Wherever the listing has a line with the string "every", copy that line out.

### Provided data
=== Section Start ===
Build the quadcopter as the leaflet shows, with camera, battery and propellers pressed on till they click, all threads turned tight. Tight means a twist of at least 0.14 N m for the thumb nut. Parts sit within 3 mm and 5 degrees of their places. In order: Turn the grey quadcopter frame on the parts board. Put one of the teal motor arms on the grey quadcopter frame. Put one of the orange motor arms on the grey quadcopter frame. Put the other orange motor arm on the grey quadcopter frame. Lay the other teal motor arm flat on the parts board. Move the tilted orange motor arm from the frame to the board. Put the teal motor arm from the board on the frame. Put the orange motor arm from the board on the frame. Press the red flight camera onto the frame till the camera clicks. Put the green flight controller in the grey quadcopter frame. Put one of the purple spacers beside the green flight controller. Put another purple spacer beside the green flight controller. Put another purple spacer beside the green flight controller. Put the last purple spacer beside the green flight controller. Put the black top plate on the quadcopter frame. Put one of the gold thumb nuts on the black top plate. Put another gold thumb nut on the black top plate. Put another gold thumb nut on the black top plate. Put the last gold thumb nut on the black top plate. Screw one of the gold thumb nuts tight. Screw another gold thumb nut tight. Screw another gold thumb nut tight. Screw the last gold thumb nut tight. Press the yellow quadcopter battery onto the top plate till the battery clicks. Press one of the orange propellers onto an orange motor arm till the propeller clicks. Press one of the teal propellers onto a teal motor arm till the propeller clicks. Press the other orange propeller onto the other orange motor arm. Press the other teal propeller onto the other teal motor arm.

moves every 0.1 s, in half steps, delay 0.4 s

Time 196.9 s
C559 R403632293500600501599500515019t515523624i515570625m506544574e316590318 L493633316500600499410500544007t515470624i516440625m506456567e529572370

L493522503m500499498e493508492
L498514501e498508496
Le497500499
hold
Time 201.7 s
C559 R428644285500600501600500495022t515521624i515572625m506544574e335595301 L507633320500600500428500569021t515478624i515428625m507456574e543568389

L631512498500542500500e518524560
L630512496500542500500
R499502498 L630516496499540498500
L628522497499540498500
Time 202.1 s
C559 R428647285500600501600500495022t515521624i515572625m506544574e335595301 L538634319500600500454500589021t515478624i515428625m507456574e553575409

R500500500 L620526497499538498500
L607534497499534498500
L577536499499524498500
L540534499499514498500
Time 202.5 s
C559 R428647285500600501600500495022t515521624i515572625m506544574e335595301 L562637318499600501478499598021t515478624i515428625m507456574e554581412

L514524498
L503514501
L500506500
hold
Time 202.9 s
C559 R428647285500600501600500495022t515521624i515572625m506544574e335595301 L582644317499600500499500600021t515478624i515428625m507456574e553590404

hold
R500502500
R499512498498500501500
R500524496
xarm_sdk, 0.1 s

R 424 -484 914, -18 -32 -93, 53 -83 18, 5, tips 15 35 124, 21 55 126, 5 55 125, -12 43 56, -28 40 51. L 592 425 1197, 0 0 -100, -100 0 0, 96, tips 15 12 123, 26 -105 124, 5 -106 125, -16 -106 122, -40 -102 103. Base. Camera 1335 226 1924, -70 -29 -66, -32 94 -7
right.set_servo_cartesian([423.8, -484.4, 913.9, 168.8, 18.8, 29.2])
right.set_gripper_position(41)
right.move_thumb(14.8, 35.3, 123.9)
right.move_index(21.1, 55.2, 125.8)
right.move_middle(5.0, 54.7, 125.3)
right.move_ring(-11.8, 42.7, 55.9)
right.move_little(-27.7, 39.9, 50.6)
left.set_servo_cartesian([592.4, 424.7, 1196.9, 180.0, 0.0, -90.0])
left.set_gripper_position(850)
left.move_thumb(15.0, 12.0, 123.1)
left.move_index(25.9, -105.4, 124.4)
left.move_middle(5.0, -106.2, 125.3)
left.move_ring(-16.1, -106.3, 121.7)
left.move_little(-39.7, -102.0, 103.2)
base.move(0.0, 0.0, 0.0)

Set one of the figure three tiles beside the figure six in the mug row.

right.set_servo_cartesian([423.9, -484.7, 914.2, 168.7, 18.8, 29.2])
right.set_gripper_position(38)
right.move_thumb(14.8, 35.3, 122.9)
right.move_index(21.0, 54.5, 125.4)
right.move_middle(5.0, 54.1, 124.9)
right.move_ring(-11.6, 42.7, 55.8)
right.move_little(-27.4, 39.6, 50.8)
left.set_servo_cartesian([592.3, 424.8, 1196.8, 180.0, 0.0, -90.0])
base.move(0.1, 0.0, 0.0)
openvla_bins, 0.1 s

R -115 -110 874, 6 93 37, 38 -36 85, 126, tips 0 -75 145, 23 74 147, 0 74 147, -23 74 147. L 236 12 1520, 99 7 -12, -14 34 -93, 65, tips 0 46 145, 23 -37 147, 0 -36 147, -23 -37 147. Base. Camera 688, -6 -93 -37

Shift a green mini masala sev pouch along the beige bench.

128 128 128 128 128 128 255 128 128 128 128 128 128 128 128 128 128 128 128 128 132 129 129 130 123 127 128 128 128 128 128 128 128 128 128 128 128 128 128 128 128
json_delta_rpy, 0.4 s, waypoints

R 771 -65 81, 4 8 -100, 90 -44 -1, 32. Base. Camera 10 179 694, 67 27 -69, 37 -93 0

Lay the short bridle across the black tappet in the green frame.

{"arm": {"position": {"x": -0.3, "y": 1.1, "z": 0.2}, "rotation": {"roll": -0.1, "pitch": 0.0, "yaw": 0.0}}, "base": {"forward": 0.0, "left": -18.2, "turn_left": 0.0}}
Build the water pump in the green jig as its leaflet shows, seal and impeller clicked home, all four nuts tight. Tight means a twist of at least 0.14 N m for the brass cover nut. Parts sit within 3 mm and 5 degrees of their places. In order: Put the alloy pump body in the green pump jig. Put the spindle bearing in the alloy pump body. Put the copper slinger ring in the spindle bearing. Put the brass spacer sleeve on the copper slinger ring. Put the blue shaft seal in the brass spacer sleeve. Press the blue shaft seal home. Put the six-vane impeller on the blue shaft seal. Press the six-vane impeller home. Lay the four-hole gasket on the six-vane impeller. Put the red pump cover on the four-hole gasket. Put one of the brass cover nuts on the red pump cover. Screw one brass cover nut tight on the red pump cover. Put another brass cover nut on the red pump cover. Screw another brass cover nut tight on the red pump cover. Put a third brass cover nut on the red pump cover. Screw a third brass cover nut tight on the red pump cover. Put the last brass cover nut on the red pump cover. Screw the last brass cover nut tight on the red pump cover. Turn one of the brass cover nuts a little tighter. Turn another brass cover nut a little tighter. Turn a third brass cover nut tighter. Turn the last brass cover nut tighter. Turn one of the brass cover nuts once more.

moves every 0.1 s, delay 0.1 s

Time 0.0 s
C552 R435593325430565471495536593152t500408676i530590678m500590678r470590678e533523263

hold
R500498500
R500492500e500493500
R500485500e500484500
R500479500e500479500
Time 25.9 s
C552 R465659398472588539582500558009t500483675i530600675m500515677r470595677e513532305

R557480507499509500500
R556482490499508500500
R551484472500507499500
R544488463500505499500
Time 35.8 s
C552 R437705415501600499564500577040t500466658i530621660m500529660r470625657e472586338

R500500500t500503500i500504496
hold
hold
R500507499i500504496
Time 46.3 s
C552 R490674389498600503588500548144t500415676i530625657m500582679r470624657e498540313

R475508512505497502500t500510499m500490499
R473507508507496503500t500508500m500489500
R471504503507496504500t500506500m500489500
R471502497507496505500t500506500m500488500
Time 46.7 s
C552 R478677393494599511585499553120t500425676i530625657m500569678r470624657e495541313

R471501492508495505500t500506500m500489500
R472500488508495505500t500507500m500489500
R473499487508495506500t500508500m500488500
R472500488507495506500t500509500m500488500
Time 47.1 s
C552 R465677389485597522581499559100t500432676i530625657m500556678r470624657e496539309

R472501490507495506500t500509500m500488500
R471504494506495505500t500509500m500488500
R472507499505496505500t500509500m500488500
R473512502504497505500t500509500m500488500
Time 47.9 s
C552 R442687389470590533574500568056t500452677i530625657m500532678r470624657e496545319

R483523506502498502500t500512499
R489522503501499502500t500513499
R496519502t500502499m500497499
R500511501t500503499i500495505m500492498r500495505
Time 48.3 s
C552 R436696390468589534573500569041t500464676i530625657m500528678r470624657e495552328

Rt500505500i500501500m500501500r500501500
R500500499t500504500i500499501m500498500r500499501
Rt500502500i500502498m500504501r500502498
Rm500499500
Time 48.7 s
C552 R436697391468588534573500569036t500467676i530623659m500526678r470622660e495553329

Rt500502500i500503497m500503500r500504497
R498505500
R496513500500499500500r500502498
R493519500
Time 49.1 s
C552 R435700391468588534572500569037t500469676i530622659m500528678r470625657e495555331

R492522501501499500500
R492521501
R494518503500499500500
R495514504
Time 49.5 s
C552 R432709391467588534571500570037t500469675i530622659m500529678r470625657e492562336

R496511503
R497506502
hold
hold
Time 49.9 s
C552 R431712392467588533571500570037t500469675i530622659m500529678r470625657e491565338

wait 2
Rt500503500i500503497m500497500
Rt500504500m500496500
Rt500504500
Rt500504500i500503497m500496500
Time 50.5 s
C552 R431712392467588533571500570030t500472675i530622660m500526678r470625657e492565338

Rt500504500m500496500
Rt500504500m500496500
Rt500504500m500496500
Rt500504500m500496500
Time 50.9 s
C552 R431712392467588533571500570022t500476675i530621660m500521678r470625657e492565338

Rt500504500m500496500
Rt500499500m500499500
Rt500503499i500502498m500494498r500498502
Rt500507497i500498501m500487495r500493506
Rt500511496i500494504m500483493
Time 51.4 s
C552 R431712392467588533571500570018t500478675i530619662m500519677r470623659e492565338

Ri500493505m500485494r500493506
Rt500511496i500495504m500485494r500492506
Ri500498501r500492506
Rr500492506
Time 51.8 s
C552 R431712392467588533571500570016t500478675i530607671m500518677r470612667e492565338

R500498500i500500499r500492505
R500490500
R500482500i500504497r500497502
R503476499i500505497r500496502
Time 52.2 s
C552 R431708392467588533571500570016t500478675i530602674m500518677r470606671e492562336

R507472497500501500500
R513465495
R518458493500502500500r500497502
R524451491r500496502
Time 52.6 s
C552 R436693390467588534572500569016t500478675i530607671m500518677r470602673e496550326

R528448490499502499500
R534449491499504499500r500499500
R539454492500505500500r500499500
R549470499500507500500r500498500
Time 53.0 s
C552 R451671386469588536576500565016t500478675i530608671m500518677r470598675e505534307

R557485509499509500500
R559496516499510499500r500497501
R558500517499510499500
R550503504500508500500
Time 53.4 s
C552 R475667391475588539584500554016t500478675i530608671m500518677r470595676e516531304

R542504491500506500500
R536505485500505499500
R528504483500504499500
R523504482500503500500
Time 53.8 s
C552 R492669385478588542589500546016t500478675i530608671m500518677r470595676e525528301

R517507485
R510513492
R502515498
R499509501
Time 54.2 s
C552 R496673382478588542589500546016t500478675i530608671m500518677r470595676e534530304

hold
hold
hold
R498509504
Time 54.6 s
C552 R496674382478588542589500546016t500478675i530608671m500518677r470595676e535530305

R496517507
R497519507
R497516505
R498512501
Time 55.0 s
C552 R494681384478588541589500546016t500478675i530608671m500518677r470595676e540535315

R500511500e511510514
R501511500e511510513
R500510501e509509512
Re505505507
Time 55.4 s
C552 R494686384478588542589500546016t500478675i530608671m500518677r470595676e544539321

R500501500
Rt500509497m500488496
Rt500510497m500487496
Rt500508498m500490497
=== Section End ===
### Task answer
moves every 0.1 s, in half steps, delay 0.4 s
moves every 0.1 s, delay 0.1 s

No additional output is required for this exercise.